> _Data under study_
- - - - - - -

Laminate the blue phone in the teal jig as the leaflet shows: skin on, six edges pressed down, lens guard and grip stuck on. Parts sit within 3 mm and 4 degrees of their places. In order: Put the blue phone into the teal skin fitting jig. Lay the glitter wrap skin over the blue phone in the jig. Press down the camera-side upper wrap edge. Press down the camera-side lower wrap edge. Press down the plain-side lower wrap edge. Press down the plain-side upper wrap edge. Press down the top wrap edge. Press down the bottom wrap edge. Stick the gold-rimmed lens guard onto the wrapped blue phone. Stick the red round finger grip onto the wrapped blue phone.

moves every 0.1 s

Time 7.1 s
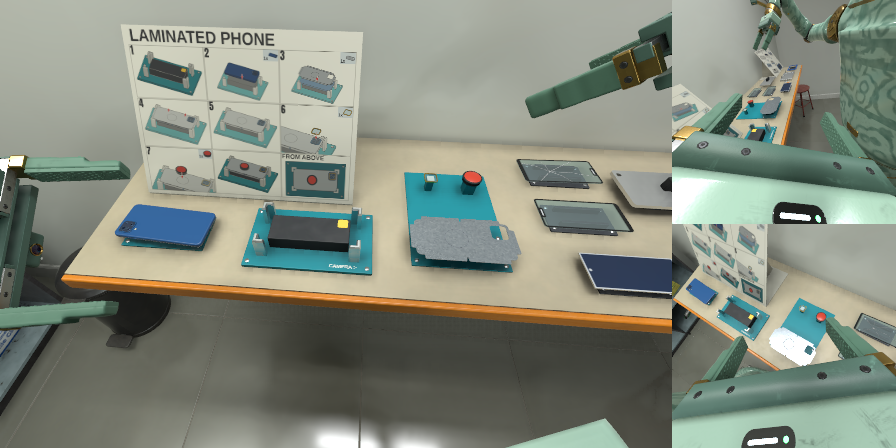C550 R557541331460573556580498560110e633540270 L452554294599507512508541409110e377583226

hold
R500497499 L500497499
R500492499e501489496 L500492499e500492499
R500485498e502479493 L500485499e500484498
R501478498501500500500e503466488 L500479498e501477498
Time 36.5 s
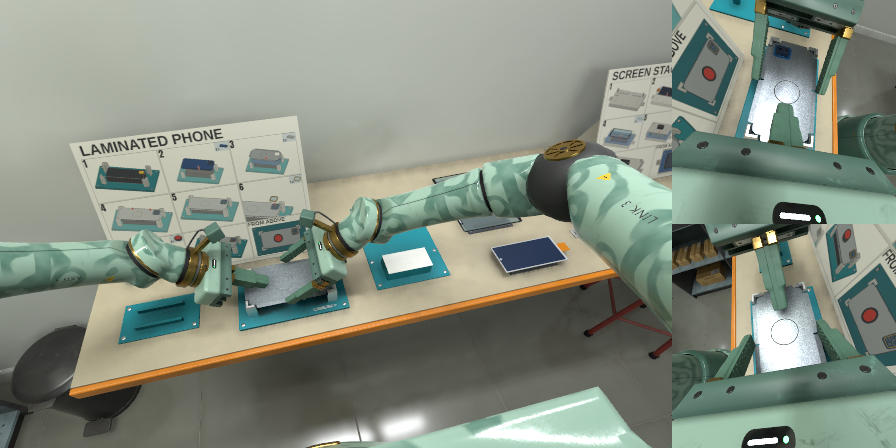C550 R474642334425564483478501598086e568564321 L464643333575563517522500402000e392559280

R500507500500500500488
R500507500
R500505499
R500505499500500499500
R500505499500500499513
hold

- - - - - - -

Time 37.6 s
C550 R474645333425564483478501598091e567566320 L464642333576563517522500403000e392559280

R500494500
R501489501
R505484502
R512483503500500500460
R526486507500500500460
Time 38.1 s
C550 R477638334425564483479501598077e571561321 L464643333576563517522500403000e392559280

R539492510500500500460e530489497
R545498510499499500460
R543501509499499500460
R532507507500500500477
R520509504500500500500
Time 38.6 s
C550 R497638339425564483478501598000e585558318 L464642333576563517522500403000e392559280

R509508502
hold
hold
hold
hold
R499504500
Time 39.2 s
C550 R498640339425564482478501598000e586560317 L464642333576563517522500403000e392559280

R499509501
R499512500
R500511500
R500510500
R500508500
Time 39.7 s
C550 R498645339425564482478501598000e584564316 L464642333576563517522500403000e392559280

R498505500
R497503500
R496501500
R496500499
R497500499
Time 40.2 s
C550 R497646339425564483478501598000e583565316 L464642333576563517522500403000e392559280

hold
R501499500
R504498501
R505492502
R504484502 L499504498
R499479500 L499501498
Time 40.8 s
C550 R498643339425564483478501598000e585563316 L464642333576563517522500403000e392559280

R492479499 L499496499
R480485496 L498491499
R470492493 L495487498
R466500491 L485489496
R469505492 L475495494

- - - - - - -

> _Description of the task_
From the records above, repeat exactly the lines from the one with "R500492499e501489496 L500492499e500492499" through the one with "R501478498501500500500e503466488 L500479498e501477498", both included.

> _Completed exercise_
R500492499e501489496 L500492499e500492499
R500485498e502479493 L500485499e500484498
R501478498501500500500e503466488 L500479498e501477498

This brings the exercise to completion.